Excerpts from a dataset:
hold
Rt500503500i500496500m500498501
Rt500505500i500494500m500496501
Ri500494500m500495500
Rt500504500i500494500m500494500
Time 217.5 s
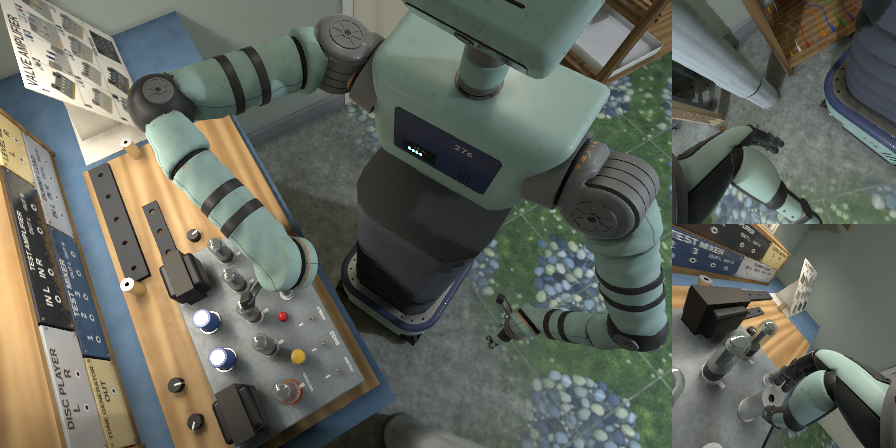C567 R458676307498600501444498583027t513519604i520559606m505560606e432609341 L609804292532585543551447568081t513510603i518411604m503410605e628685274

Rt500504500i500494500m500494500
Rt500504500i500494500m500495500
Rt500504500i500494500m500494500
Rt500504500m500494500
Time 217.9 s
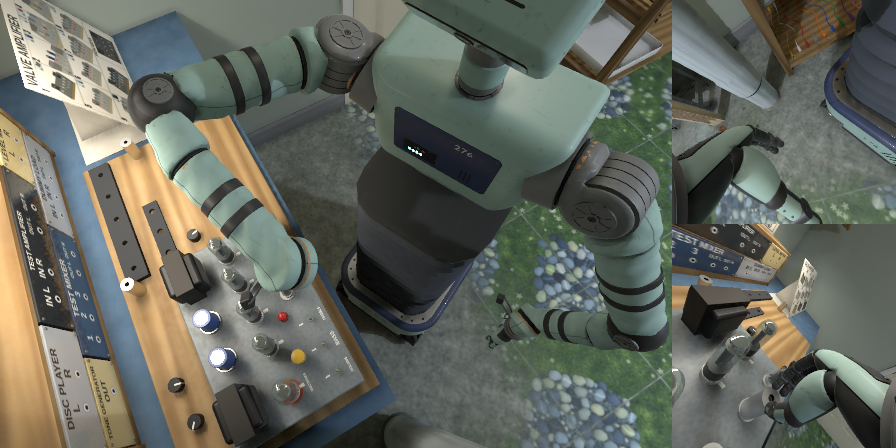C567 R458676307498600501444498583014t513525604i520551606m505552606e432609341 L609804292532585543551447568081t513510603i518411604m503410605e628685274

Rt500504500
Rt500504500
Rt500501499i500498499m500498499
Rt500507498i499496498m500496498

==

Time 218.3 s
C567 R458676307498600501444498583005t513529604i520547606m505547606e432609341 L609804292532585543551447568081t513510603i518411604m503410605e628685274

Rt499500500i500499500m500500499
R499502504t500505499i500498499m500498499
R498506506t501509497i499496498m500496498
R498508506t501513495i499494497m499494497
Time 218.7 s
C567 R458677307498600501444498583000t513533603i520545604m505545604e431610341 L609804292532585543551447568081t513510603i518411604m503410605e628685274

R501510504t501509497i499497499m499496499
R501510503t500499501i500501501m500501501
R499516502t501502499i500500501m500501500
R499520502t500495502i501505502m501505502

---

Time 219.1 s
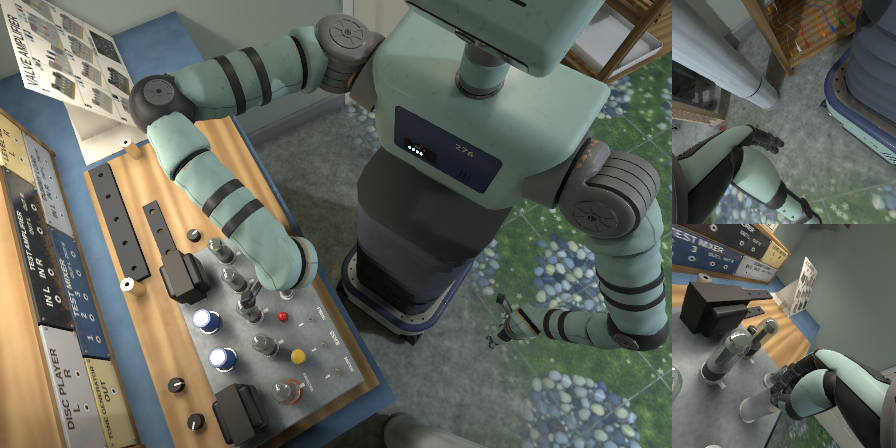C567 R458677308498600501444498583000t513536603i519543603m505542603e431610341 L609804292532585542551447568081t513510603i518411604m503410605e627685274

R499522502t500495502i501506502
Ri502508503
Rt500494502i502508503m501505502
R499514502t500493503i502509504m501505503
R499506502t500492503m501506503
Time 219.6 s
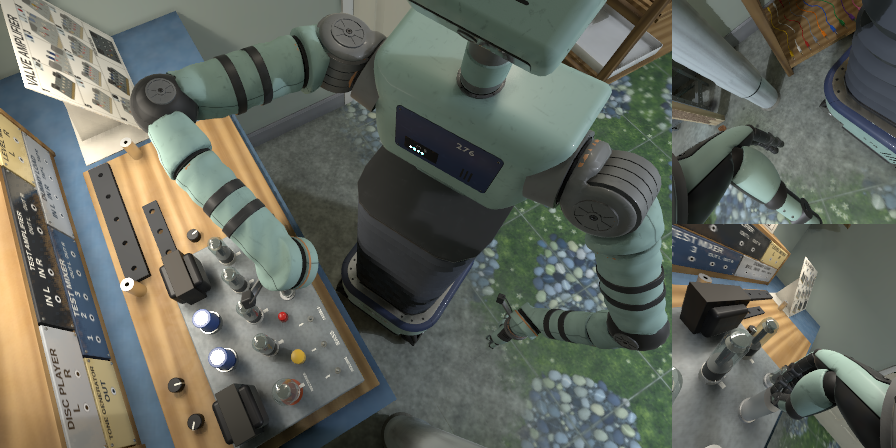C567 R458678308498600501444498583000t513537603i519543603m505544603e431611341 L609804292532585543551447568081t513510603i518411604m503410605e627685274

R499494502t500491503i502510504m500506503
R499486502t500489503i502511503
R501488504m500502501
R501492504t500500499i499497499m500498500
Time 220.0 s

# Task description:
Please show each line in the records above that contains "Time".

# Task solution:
Time 217.5 s
Time 217.9 s
Time 218.3 s
Time 218.7 s
Time 219.1 s
Time 219.6 s
Time 220.0 s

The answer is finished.